Ketanji Brown Jackson hit with ethics complaint over income disclosures
"Given the risk for these potentially willful omissions to create conflicts of interest and recusal issues, and the need to ensure equal application of the law, the Conference should refer Justice Jackson to the Attorney General for her failure to disclose her husband’s consulting income and open an investigation into the potential private funding of her investiture celebration," asserted CRA President Russ Vought.
Supreme Court Associate Justice Ketanji Brown Jackson faces an ethics complaint from a conservative non-profit alleging that she failed to disclose income from her husband's business for more than a decade.
The Center for Renewing America filed the complaint on Monday with the Judicial Conference Secretary alleging that she "willfully failed to disclose required information regarding her husband’s medical malpractice consulting income for over a decade."
"As part of her nomination to the U.S. District Court for the District of Columbia, Justice Jackson disclosed the names of two legal medical malpractice consulting clients who paid her husband more than $1,000 for the year 2011," the complaint continued. "On her subsequent filings, however, Justice Jackson repeatedly failed to disclose that her husband received income from medical malpractice consulting fees."

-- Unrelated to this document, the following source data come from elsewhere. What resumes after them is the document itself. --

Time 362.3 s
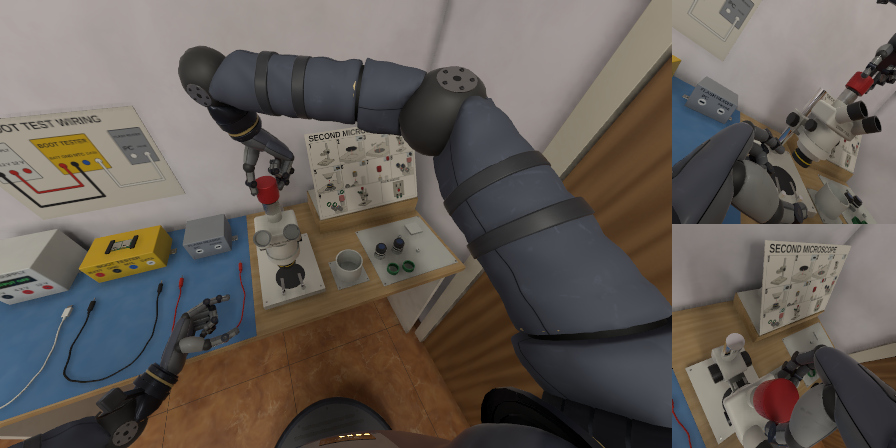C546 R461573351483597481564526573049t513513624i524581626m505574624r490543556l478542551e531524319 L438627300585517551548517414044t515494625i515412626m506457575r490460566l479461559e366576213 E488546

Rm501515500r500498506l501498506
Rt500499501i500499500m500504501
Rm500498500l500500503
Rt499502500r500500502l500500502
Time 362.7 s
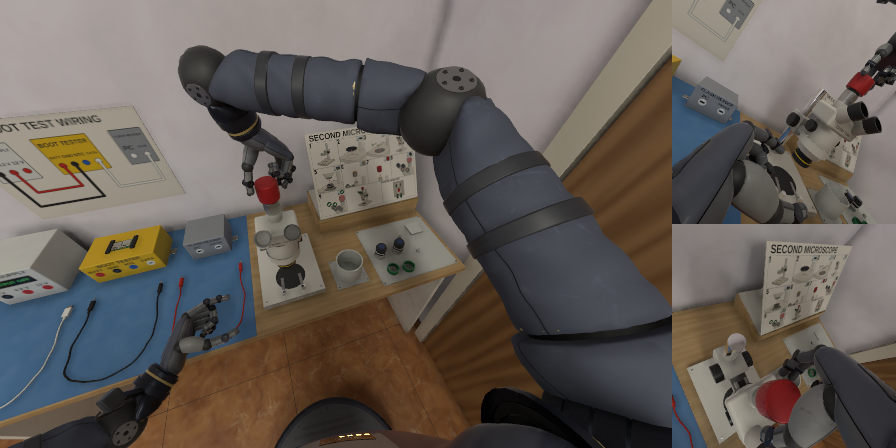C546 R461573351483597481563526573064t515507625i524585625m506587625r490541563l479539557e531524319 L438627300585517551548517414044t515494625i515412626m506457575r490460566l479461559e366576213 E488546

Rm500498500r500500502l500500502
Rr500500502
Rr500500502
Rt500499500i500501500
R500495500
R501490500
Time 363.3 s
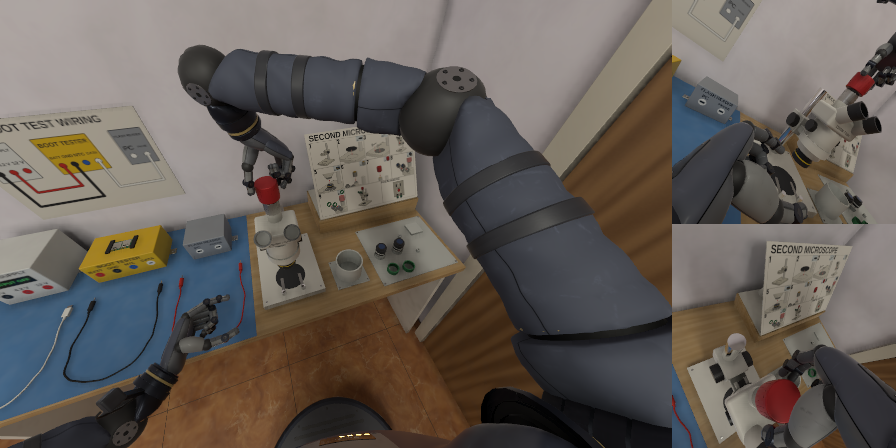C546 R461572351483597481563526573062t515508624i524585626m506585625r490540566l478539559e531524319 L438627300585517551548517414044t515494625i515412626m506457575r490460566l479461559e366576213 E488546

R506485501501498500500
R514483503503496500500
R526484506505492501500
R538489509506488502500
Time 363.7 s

"We know this by Justice Jackson’s own admission in her amended disclosure form for 2020, filed when she was nominated to the Supreme Court, that 'some of my previously filed reports inadvertently omitted' her husband's income from 'consulting on medical malpractice cases,'" it went on. "Compounding the omission and further demonstrating willfulness, Justice Jackson has not even attempted to list the years for which her previously filed disclosures omitted her husband’s consulting income. Instead, in her admission of omissions on her 2020 amended disclosure form (filed in 2022), Justice Jackson provided only the vague statement that 'some' of those past disclosures contained material omissions."

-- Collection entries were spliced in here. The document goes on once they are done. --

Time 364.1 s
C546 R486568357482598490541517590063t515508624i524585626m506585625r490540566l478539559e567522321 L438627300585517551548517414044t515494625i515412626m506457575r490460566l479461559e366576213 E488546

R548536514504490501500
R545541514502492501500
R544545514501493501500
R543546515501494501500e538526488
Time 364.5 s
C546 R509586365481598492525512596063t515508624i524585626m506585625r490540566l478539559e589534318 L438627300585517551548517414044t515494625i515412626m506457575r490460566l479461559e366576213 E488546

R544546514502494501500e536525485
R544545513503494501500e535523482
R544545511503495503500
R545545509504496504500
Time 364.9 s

"Given that she was aware of this provision when she filed her first form in 2012, it would appear the Justice Jackson willfully violated § 13104(e)(1)(A) because she did not disclose this required information on her forms for several years," the complaint asserted. "The fact that she referenced her omission in 2022 and did not correct it as required is more indicia of her willfulness to not report this information."
"Given the risk for these potentially willful omissions to create conflicts of interest and recusal issues, and the need to ensure equal application of the law, the Conference should refer Justice Jackson to the Attorney General for her failure to disclose her husband’s consulting income and open an investigation into the potential private funding of her investiture celebration," asserted CRA President Russ Vought.
The complaint comes amid heightened scrutiny of Supreme Court justices following reports that have highlighted the justices' ethics disclosures, in particular focusing on Associate Justice Clarence Thomas's longstanding relationship with GOP megadonor Harlan Crow.
The Supreme Court issued its first ever code of conduct in November amid mounting pressure from the Senate.